No considera la Sala que dichas alegaciones tengan virtualidad para justificar la modificación de la resolución recurrida, con remisión al desarrollo argumental expuesto con anterioridad sobre la naturaleza del auto que acuerda la transformación en procedimiento abreviado, en particular las atinentes a la no vinculación por las partes de la calificación jurídica de los hechos imputados y sí, únicamente, por la delimitación del ámbito subjetivo y objetivo del proceso, conforme a lo dispuesto en los artículos 779.1.4ª y ss. LECrim .
Junto a ello, no se aprecia desproporcionada o improcedente la indiciaria consideración de la imprudencia como grave a los efectos de considerar la misma punible en el art. 391 CP , a la vista del relato fáctico recogido en el auto, en particular en cuanto hace referencia a una posible participación de los tres interventores judiciales de la suspensa ASSA en la elaboración del balance extracontable de febrero 1999 y dictámen.informe de septiembre 1999 con datos que no se correspondían con la situación real económico financiera y patrimonial de dicha mercantil, en la realización de pagos indebidos vigentes la suspensión y dinámicas de doble cobro de efectos mercantiles, sin perjuicio de la valoración que en última instancia corresponda efectuar a las partes al formular la calificación jurídica delimitando las acusaciones sobre la que deberá resolver, en última instancia, el Tribunal sentenciador, debiendo ser en el Juicio Oral donde se reproduzcan las restantes consideraciones de valoración probatoria recogidas en el recurso.

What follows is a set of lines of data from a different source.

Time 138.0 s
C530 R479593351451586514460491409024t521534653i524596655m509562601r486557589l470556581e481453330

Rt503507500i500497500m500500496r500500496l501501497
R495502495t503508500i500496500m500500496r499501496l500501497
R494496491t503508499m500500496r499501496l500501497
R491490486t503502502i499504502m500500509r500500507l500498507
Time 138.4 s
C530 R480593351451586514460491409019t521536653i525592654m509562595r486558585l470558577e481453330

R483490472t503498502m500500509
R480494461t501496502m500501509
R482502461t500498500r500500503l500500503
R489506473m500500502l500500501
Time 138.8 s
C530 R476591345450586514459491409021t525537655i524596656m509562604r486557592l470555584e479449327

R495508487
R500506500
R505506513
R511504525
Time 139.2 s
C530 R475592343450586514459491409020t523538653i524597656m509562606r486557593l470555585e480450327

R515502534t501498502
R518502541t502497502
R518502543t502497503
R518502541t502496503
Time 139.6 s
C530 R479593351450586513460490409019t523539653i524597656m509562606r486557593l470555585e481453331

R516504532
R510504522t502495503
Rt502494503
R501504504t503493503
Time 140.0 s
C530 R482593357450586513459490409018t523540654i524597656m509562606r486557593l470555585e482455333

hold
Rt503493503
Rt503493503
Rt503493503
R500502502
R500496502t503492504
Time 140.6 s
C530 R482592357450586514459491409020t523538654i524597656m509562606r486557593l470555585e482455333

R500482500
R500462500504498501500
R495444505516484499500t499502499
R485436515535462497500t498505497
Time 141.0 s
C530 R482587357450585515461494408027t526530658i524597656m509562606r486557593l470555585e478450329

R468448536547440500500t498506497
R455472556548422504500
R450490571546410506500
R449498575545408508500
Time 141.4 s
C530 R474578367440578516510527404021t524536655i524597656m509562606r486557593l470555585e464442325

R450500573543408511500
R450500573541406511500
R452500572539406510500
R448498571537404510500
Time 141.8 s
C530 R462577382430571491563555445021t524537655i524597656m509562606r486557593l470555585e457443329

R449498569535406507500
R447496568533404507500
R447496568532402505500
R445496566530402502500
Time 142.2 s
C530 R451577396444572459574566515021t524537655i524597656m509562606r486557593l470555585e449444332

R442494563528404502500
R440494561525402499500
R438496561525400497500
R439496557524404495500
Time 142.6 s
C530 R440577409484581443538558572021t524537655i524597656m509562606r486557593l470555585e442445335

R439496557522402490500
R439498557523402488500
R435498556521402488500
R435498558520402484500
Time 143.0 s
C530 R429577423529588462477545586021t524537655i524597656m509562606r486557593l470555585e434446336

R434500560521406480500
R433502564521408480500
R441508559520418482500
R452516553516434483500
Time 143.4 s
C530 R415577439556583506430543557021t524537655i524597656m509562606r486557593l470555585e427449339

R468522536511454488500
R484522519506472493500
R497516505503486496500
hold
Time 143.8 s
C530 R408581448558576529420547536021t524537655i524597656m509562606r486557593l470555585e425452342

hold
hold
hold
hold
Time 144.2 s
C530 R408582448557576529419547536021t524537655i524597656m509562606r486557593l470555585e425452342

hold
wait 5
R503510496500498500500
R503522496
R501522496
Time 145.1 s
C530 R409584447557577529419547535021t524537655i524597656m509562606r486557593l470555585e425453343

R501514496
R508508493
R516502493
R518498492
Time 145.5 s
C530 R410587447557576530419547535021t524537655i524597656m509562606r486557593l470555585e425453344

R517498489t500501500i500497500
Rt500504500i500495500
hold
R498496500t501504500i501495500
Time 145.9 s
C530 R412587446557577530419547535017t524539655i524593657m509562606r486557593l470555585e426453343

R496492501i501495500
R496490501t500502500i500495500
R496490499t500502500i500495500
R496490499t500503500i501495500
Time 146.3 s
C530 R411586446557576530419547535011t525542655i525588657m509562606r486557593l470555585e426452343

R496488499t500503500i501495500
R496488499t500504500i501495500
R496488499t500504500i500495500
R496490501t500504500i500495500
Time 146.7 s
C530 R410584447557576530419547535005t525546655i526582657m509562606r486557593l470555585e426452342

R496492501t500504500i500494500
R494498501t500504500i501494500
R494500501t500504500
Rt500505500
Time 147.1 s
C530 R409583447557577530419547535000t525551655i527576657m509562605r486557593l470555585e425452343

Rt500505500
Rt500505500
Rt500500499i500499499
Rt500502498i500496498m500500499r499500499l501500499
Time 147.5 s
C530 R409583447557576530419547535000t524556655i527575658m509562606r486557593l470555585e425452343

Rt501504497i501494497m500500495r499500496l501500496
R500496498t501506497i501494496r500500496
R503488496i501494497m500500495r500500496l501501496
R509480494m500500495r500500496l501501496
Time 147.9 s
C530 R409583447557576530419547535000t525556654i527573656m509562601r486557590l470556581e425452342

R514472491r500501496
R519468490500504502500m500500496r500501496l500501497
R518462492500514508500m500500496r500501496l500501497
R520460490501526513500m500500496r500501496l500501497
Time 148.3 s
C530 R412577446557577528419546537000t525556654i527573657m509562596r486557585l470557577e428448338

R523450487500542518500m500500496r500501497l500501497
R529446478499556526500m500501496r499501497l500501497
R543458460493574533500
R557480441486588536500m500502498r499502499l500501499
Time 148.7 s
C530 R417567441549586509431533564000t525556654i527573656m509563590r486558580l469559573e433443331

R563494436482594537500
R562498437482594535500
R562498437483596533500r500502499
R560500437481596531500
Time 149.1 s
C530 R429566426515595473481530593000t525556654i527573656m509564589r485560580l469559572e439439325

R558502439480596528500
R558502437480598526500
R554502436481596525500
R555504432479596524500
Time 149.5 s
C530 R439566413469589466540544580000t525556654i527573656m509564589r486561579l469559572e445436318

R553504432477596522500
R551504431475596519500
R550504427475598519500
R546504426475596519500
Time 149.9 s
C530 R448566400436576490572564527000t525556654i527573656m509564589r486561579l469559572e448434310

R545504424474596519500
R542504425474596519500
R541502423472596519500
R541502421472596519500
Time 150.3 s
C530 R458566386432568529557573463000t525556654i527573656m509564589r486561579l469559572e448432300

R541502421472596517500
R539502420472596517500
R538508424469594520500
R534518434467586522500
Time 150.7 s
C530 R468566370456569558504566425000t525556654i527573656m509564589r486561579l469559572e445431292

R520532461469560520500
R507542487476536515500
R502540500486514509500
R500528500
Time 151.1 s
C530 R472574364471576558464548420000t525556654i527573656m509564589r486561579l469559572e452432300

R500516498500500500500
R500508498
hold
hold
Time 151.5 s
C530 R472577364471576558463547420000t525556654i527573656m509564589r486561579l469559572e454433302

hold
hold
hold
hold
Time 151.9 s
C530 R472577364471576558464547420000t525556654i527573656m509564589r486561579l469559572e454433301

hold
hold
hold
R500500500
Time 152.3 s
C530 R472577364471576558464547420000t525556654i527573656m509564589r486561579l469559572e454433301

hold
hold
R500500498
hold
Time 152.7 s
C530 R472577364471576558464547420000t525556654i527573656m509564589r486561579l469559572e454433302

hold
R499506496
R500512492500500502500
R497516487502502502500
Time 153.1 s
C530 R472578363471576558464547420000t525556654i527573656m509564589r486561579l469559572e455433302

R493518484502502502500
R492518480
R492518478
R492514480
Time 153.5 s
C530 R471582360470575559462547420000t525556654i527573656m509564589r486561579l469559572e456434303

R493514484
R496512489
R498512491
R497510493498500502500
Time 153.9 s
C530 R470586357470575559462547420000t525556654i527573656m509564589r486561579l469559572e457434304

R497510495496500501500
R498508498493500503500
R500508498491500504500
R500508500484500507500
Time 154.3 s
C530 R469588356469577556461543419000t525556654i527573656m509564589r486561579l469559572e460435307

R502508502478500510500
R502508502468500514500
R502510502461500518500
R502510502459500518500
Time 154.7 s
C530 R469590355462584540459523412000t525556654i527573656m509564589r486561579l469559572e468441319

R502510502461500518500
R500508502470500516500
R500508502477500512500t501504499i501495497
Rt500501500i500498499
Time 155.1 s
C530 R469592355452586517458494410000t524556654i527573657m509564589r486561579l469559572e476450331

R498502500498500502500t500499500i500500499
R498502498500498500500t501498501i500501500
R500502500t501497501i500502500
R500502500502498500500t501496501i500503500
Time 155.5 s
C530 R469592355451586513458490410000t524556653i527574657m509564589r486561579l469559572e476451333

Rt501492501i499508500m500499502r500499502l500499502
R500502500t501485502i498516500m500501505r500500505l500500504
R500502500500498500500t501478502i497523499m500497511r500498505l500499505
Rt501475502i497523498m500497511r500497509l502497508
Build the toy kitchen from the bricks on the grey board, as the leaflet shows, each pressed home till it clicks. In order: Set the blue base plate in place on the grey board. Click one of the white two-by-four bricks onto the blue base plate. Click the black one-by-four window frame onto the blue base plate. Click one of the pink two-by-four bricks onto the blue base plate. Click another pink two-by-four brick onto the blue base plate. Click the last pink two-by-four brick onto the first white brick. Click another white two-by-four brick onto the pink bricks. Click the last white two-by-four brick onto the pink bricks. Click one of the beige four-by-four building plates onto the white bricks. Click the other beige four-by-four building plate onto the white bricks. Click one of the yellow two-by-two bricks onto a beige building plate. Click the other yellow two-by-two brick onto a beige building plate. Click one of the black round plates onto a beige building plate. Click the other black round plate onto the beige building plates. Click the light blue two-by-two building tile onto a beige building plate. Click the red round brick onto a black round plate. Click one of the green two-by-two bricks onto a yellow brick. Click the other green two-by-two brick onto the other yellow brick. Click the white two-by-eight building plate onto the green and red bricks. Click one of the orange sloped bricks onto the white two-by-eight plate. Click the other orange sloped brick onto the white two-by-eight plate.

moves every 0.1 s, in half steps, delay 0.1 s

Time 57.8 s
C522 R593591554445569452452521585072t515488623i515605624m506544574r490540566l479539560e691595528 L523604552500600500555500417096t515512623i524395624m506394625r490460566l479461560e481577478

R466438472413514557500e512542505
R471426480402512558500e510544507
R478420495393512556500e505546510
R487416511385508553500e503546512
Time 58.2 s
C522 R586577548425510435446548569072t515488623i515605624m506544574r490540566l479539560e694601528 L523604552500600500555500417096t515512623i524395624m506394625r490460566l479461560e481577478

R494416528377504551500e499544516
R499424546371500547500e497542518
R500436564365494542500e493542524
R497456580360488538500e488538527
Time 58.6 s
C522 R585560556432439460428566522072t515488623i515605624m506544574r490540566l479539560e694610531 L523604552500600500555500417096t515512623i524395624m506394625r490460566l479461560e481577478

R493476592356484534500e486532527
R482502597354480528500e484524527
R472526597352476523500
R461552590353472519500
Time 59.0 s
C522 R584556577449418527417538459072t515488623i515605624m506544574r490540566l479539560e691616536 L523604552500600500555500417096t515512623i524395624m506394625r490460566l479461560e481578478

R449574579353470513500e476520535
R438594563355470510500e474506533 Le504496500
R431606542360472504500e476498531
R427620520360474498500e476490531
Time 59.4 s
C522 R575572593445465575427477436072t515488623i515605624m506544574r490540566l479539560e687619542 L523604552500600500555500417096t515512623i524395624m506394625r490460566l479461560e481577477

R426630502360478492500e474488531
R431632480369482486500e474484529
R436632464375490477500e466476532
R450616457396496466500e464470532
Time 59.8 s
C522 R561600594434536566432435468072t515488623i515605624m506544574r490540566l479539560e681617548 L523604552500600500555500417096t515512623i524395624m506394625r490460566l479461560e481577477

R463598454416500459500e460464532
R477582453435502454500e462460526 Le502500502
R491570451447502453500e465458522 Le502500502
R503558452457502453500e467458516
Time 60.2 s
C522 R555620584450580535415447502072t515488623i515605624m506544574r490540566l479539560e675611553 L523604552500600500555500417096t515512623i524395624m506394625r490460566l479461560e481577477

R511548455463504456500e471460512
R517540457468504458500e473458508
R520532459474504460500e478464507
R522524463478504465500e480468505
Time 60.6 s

SEXTO.- Se declaran de oficio las costas de esta segunda instancia, de conformidad con lo dispuesto en el art. 123 CP y 239 y ss LECrim .
Vistos los preceptos legales citados,
Fallo
SE DESESTIMAN LOS RECURSOS DE APELACIÓN INTERPUESTOS POR D. Norberto , D. Jose Francisco , D. Íñigo , D. Remigio , Dª Coral , D. Luis Antonio , D. Constantino , D. Eleuterio , D. Alvaro Y D. Gumersindo , CONTRA EL AUTO DE FECHA 22 DE ABRIL DE 2010, DICTADO EN AUTOS DE PROCEDIMIENTO ABREVIADO Nº 69/10 SEGUIDOS EN EL JUZGADO DE INSTRUCCIÓN Nº 4 DE BARAKALDO, CONFIRMANDO EL AUTO RECURRIDO DEBIENDO PROSEGUIR LAS ACTUACIONES POR LOS TRÁMITES DEL PROCEDIMIENTO ABREVIADO.SE DECLARAN DE OFICIO LAS COSTAS PROCESALES CAUSADAS EN LA ALZADA.
La presente resolución es firme y contra la misma no cabe interponer recurso ordinario alguno.
Devuélvanse los autos al Juzgado del que proceden con testimonio de este auto para su cumplimiento.
Así lo acordaron los Ilmos Sres Magistrados del margen, que firman; doy fe.